AIMS: To report the case of a newborn with glycerol kinase deficiency, in which an isolated mutation not yet described in the GK gene was identified. CASE DESCRIPTION: A neonate with 10 days of age was brought to the emergency department for refusal to feed with 24 hours of evolution. Physical examination showed a loss of 31% of birth weight and signs of dehydration. Laboratory tests revealed a metabolic acidosis with increased anion gap, creatinine 2.41mg/dL, urea 306mg/dL, hypernatremia (182mEq/L), hyperkalemia (6.8mEq/L), hyperchloremia (151mEq/L), glutamic-oxalacetic transaminase 879U/L, glutamic-pyruvic transaminase 243U/L, triglycerides 725mg/dL. Chromotagraphy of organic acids revealed hyperglycerolemia and glyceroluria compatible with glycerol kinase deficiency.

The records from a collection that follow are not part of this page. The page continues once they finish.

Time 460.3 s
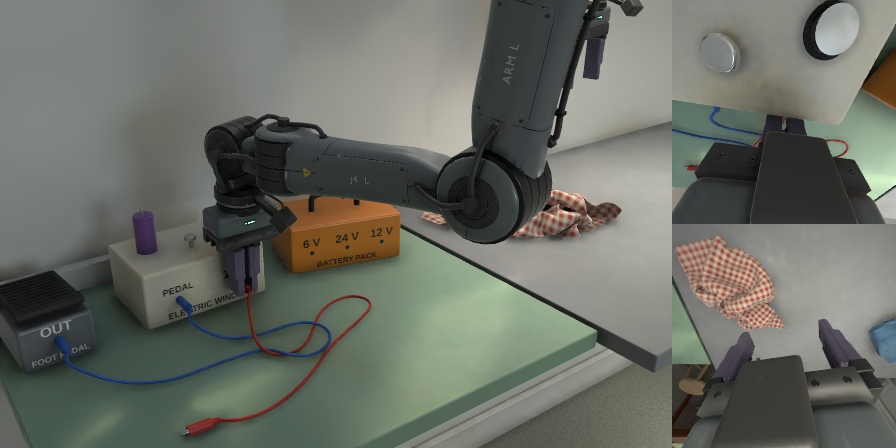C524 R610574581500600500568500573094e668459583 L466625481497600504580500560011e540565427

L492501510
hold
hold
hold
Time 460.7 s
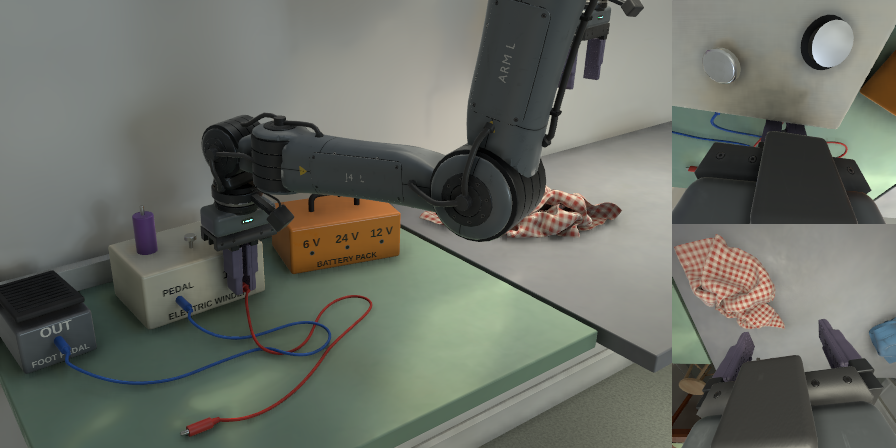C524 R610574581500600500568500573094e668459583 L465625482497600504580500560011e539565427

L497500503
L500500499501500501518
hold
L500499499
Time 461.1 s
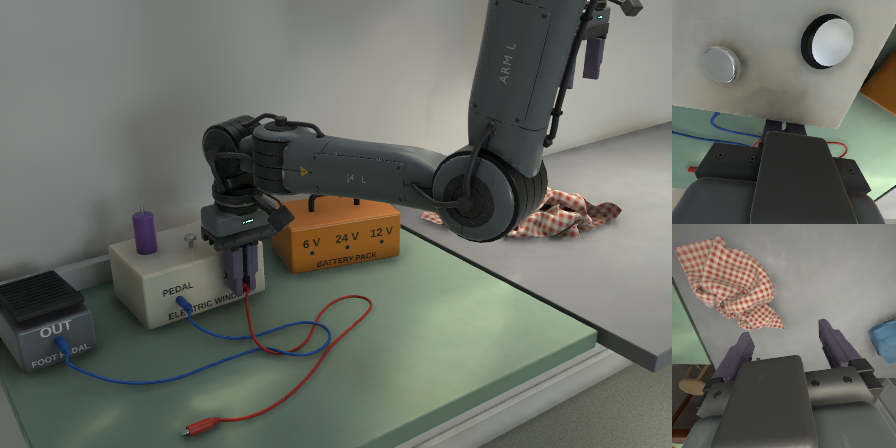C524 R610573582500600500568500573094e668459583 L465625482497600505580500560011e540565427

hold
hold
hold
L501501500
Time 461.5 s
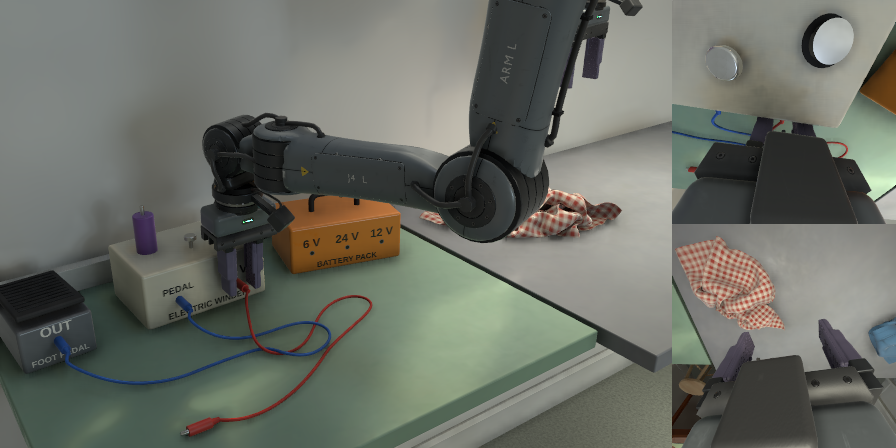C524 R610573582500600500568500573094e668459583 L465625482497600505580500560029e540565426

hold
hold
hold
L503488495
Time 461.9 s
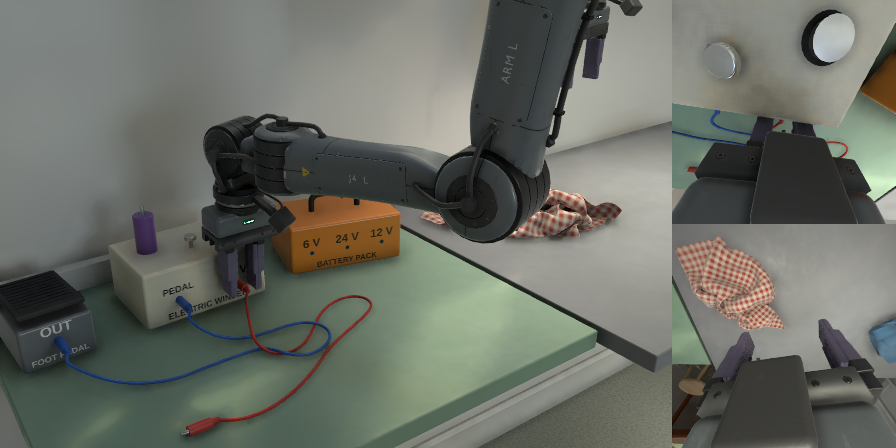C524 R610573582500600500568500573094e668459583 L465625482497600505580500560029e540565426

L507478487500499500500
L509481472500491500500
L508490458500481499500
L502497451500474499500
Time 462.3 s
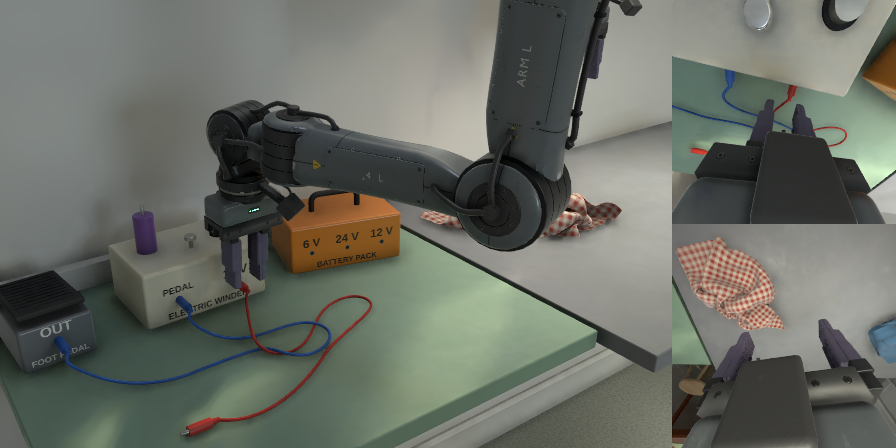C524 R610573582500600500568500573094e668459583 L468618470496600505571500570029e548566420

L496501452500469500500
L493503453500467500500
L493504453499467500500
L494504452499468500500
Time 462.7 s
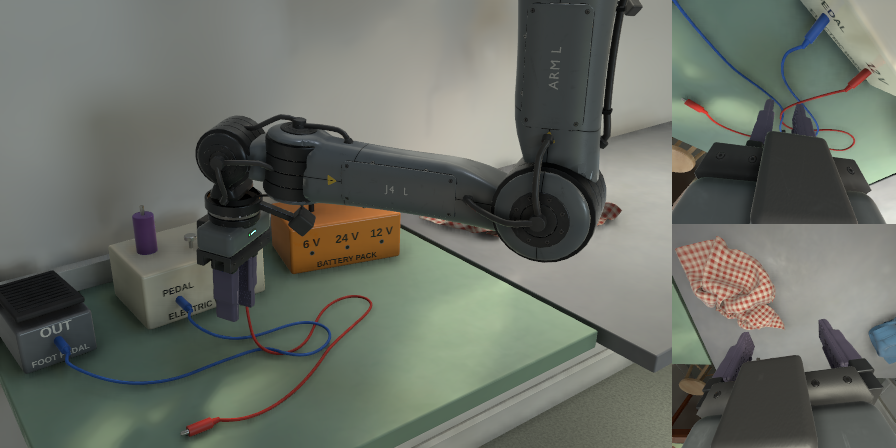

The genetic study revealed a mutation not yet described: c.187T>C (p.S63P) as hemizygote status in the GK gene. CONCLUSIONS: The most frequent cause of hypernatremic dehydration in the neonatal period is maternal hypogalactia. In more severe cases of dehydration, other etiologies should be considered, including metabolic causes such as glycerol kinase deficiency. In this case a mutation not yet described in the GK gene was found.